それに気取られたくない一心でリズムを乱さないよう野菜を一定のリズムで粉みじんに切り刻みながら、実際のところはカウンター越しにこちらの作業を凝視している信武が気になって仕方がない。
先程まではカウンターのこちら側で腰に腕を回された二人羽織状態だったのだけれど、さすがに包丁を使うし(邪魔だし)危険だからとカウンターのあちら側へ追いやったのだ。
もちろん、邪魔云々の部分は心の中で思うに留めて口には出していない。
それよりむしろ、歯が浮くような気分でしどろもどろに告げた、「信武さんに怪我をさせたくないので」という言葉が一番効果的だったように思う。
信武は「俺、お前のそういう家庭的で優しい所が好きなんだ」とさらりと言うと、大人しく引き下がってくれたのだけれど。
(私の何を知ってるって言うのよ)
日和美のことなんてきっと、不破が残した写真裏のメモ書きくらいでしか知らないはずなのに。

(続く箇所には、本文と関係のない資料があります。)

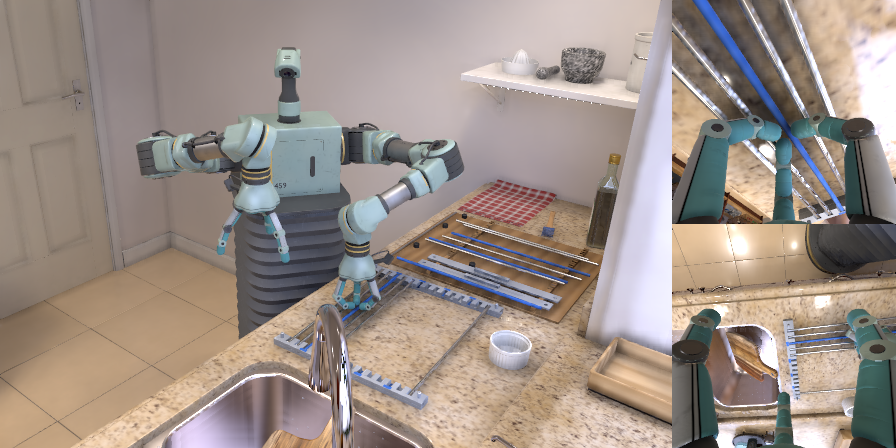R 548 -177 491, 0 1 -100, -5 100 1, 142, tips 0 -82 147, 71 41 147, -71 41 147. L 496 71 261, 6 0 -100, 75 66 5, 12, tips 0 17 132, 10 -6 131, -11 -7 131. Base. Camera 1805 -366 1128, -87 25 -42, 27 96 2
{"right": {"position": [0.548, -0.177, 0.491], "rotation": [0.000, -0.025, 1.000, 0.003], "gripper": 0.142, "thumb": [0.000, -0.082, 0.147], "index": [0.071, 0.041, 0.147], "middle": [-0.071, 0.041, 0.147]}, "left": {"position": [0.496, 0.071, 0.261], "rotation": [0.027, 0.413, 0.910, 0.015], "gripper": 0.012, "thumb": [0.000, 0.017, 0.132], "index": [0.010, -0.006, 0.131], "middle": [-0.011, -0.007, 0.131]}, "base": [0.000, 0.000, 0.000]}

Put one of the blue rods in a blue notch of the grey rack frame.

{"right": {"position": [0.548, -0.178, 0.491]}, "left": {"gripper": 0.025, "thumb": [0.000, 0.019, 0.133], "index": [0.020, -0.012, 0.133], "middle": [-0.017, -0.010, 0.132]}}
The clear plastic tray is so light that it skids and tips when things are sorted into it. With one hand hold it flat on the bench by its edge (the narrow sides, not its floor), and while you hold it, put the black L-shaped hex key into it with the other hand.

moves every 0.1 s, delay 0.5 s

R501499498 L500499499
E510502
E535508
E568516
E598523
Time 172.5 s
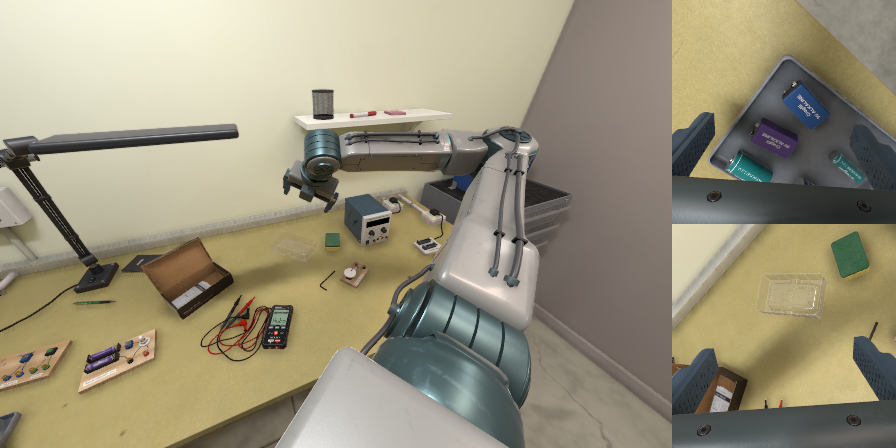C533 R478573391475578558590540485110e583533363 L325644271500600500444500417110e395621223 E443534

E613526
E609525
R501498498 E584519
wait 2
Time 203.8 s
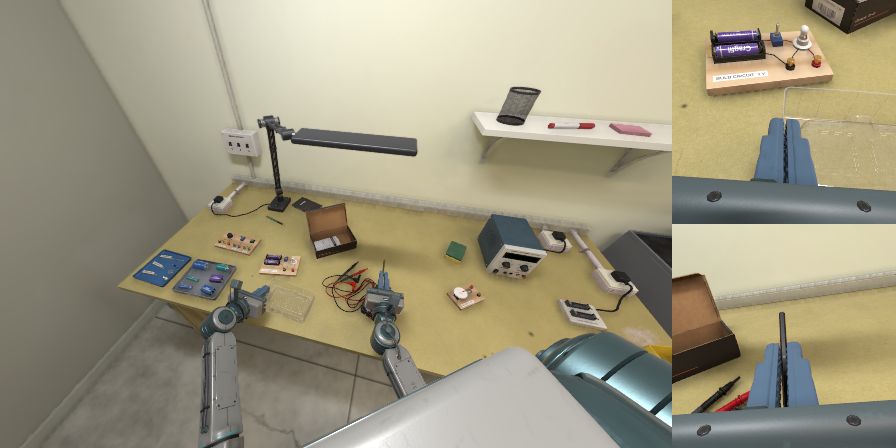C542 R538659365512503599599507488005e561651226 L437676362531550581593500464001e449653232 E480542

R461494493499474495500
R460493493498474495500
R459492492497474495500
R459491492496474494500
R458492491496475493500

恐らくは「料理が上手」と書いてくれている辺りを誇大解釈してくれているに過ぎないと思う。
ただ、不破を演じた時の猫かぶりっぷりは本当に見事だったので、もしかしたら少しぐらいは記憶がない間のあれこれが残っているのかな?と期待しなくもない日和美だ。
もし信武の中に不破の時のあれこれが残っていたとしたら……日和美はそれを最大限に引き出して……あわよくば信武を不破に塗り替えたいとすら思っている。